The Centers for Medicare & Medicaid Services (CMS) is preparing to host a significant virtual meeting of its Medicare Advisory Panel on Clinical Diagnostic Laboratory Tests (the Panel) on September 15 and 16, 2026. This assembly is critical for shaping the future payment landscape for specific clinical diagnostic laboratory tests (CDLTs) under Medicare, particularly those for which CMS did not receive applicable information during the May 1 through July 31, 2026, data reporting period.
Legislative Foundation and Panel's Role
The Medicare Advisory Panel on Clinical Diagnostic Laboratory Tests operates under the authority of section 1834A(f)(1) of the Social Security Act, a provision established by section 216(a) of the Protecting Access to Medicare Act of 2014 (PAMA). PAMA was enacted on April 1, 2014, with the aim of reforming how Medicare pays for laboratory tests. The Panel itself is governed by the Federal Advisory Committee Act (FACA), ensuring transparency and proper governance for its operations.

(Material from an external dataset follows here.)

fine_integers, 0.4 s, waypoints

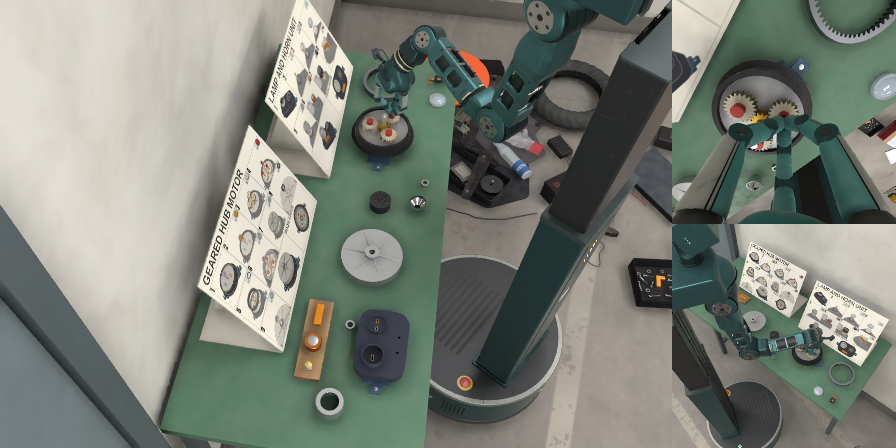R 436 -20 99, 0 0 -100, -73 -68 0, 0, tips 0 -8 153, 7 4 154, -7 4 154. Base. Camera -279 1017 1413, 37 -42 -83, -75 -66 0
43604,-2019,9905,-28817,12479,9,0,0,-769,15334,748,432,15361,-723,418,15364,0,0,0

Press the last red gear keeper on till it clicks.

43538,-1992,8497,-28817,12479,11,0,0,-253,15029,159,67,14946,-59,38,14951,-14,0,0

This expert outside advisory panel is composed of individuals with deep expertise in CDLTs, including molecular pathologists, researchers, and specialists in laboratory science or health economics. Its primary mandate is to provide input and recommendations to the Secretary of the Department of Health and Human Services (HHS) and the Administrator of CMS. These recommendations cover the establishment of payment rates for new CDLTs, particularly whether to use crosswalking or gapfilling methods, the factors influencing coverage and payment processes for these tests, and other aspects of the payment system under section 1834A of the Act.
Evolution of CLFS Payment Revisions
Section 1834A of the Act mandated revisions to the payment methodology for CDLTs paid under the Clinical Laboratory Fee Schedule (CLFS). These requirements were formally implemented through a final rule published in the June 23, 2016 Federal Register. This rule introduced a system where payment for a CDLT, furnished on or after January 1, 2018, would generally be based on the weighted median of private payor rates. This calculation relies on applicable information collected during a specified data collection period and reported to CMS during a subsequent data reporting period.

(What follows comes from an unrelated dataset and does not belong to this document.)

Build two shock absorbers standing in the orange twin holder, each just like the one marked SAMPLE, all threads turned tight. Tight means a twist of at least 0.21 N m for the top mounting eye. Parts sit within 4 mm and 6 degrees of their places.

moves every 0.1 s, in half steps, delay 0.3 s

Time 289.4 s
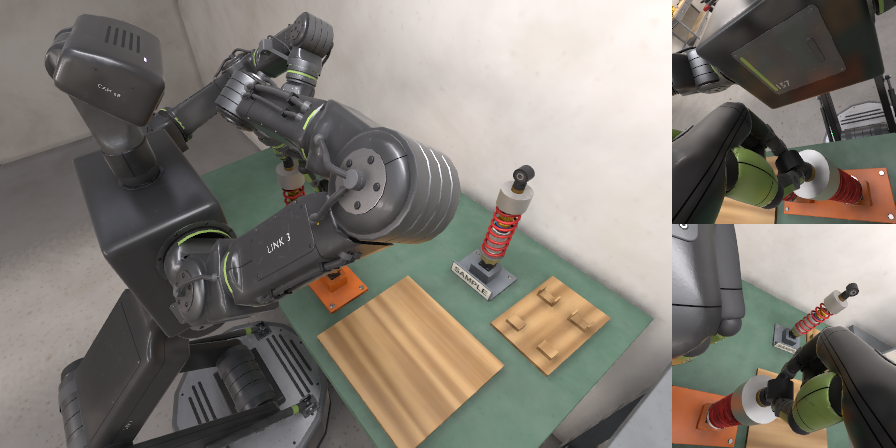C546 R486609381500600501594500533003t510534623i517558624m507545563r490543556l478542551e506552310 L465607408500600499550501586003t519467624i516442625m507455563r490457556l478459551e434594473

Initially, for CDLTs that are not advanced diagnostic laboratory tests (ADLTs), data collection and reporting were set to occur every three years. The first cycle involved data collection from January 1, 2016, through June 30, 2016, with reporting from January 1, 2017, through March 31, 2017. However, Congress has repeatedly delayed subsequent reporting periods. Most recently, section 6226 of the Consolidated Appropriations Act, 2026, stipulated that the next data reporting period for these tests would be from May 1, 2026, through July 31, 2026, based on a data collection period spanning January 1, 2025, through June 30, 2025.
Addressing Data Gaps through Crosswalking and Gapfilling
Under existing regulations (42 CFR 414.507(f)), if CMS receives no applicable information to calculate a Medicare payment rate for a CDLT based on the weighted median of private payor rates, the payment is determined using either crosswalking or gapfilling methods. Crosswalking involves assigning a payment rate by identifying an existing, comparable test and adopting its rate. Gapfilling, conversely, is used when a comparable test cannot be found, requiring a more complex process to establish a new rate based on various factors like resources, costs, and market prices.
In early August 2026, CMS will post a list of laboratory codes for which it received no applicable information to calculate Medicare payment rates. This list will be the focus of the September Panel meeting. Public participants will have the opportunity to present recommendations, supported by data, on the appropriate basis for establishing payment amounts for these specific CDLTs. This input is crucial as it directly informs the Panel's subsequent recommendations to the Secretary of HHS and the Administrator of CMS.
Meeting Structure and Public Participation
The virtual meeting is divided into two parts. During Part I, registered public participants can discuss and make recommendations on payment methodologies for the affected CDLTs. Presentations are limited to five minutes and must be submitted electronically to CMS by August 21, 2026. Presenters are expected to address specific items, including the code(s), a recommendation for crosswalking or gapfilling with a clear rationale, test costs, and charges, along with supporting data. Presentations that omit this information may be deemed incomplete, though CMS may request missing details post-meeting.
Part II will feature the Panel questioning public participants and deliberating on the information presented. The Panel will then formulate its recommendations to HHS and CMS regarding crosswalking or gapfilling for the codes discussed. These recommendations are central to the payment determination process.
Post-Meeting Process and Future Outlook
Following the September meeting, CMS intends to post its proposed determinations regarding the appropriate payment basis for each test code in late September 2026. These determinations will include explanations of the reasoning, the data used, and a request for public written comments. Interested parties will then have a window in October 2026 to submit their feedback on these proposed determinations.
This ongoing process underscores the complexity of establishing fair and accurate payment rates for clinical diagnostic laboratory tests within the Medicare program. The September 2026 meeting serves as a pivotal moment for stakeholders to influence these critical financial decisions, ensuring that payment rates accurately reflect the value and cost of these essential diagnostic tools, thereby impacting patient access and the sustainability of clinical laboratory services.